Благодарю и верю. Как трудно писать! Сколько его накатывало и расходовалось в эту неделю. Ты указала берега. О, насколько я твой, Марина! Везде, везде.
Вот он, твой ответ. Странно, что он не фосфоресцирует ночью. Такой чудесности я не допускал. Я бродил вокруг да около того же. Я двадцать раз уезжал, и двадцать раз меня останавливал голос, который я ненавидел, пока он был моим. Ты и тут предупредила. И как! Знаешь ли ты, что, заговоря, ты всегда превосходишь представленье, даже внушенное обожаньем.

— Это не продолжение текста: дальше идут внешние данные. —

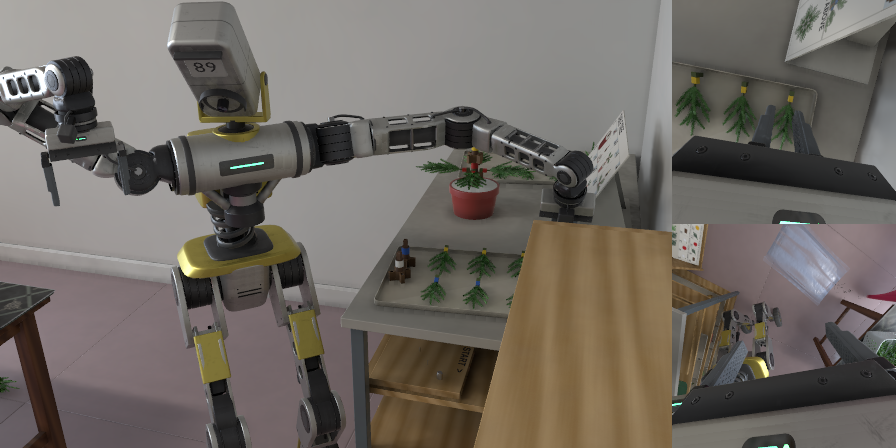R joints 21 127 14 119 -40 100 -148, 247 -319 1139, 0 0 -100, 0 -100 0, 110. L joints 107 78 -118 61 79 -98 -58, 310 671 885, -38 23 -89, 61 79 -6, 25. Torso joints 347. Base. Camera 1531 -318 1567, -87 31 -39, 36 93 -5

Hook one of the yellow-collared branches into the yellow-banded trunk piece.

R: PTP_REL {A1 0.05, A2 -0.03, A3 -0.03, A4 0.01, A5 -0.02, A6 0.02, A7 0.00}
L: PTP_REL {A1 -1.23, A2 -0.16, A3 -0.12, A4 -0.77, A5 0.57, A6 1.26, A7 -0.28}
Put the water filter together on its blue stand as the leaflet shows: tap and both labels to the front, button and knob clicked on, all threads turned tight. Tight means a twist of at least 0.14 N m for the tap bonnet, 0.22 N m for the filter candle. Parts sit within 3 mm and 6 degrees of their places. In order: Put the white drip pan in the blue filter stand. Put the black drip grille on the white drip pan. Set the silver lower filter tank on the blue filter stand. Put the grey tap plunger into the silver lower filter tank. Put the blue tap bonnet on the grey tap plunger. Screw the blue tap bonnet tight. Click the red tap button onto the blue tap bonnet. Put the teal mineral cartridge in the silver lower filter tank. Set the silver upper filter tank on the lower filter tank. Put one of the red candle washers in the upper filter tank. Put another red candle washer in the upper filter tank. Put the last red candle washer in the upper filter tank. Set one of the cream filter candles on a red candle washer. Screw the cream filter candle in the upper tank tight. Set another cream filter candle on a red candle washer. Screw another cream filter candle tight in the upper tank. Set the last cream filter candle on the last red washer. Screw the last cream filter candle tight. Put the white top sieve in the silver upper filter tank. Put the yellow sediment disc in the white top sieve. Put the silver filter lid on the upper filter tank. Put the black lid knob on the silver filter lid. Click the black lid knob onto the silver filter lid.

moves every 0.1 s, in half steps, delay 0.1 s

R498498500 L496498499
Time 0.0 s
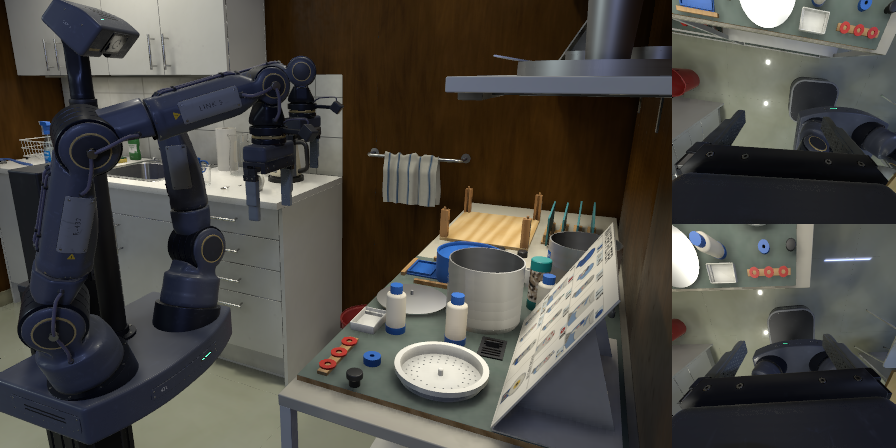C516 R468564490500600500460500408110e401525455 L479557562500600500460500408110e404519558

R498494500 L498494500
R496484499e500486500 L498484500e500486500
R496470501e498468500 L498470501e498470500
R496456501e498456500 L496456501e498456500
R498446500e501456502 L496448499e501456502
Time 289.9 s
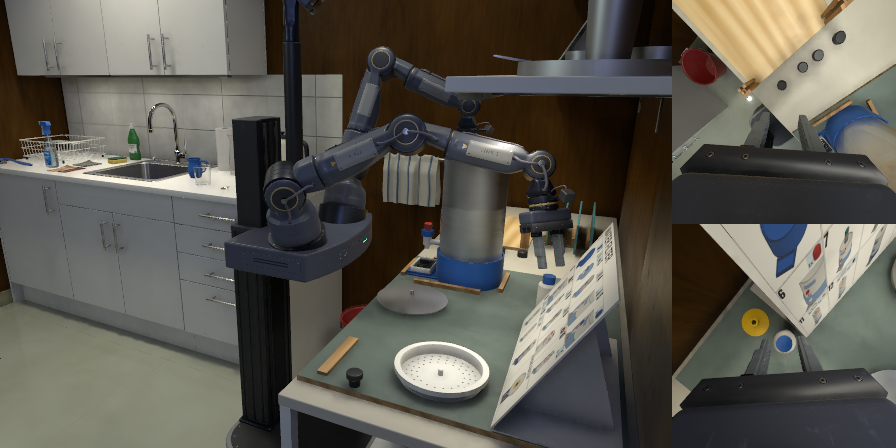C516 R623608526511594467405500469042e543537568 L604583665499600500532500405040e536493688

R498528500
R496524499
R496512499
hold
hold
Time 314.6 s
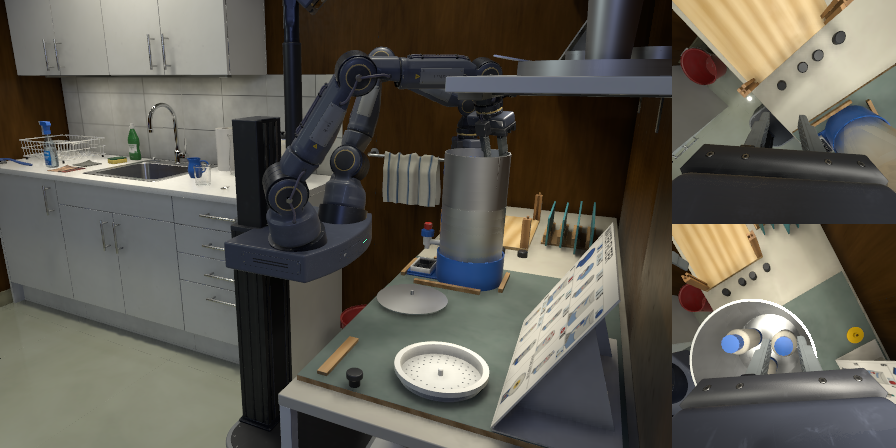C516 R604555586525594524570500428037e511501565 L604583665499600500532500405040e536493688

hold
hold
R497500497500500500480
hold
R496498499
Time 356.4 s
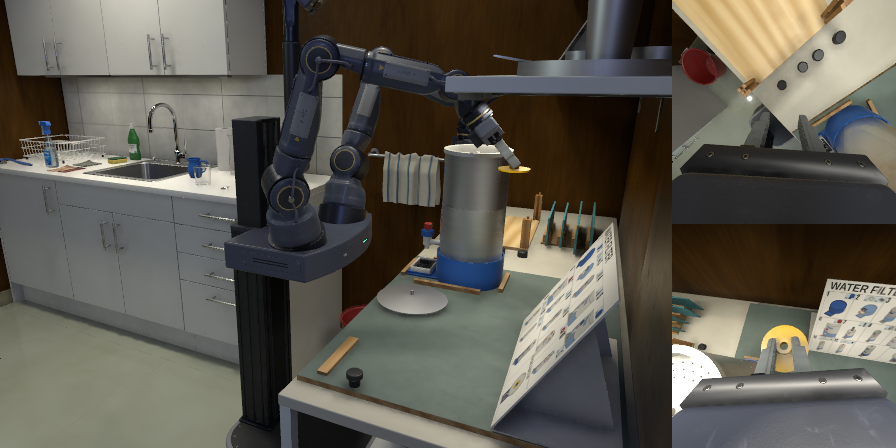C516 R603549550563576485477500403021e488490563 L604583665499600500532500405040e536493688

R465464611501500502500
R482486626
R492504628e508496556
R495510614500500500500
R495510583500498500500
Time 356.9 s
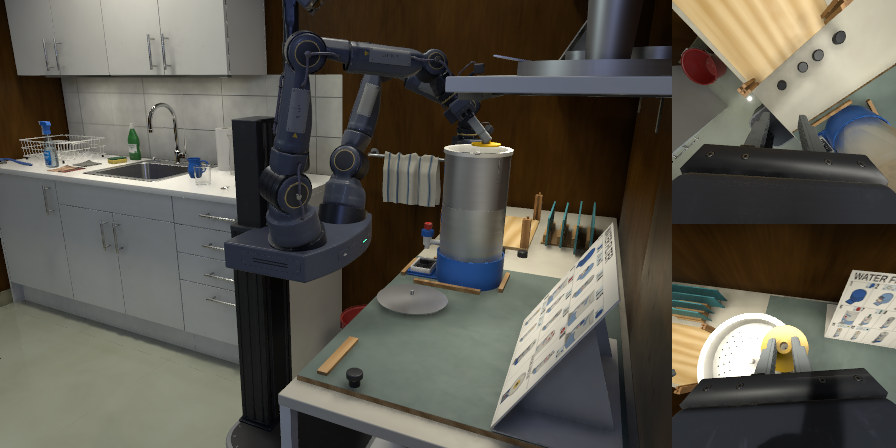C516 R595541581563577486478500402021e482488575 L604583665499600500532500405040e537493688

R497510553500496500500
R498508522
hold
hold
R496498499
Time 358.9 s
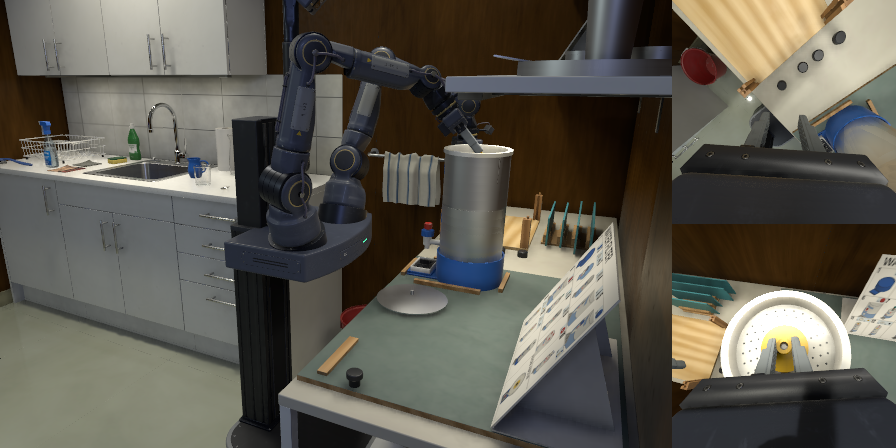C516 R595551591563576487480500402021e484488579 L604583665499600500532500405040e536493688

Одному человеку я на днях это выразил так. Мне пишет человек, которого я люблю до самозабвенья. Но это такой большой человек и это так широко свидетельствуется в письмах, что иногда становится больно скрывать их от других. Эта боль и называется счастьем.
Ты всего не знаешь. Ты усадила меня за работу. Но как благодарить тебя за то, что, облегчая мне этим разлуку, ты третий месяц уподобляешь часть людей и обстоятельств себе. Я говорю о тебе, как о начале. Как это объяснить? Обращаются как с драгоценностью. Как с вещью, заряженной золотом, любовно и осторожно. И так как я заряжен тобой, я люблю их всех за это обращенье. За чутье, за подчиненье тому, чем я дымлюсь, очевидно.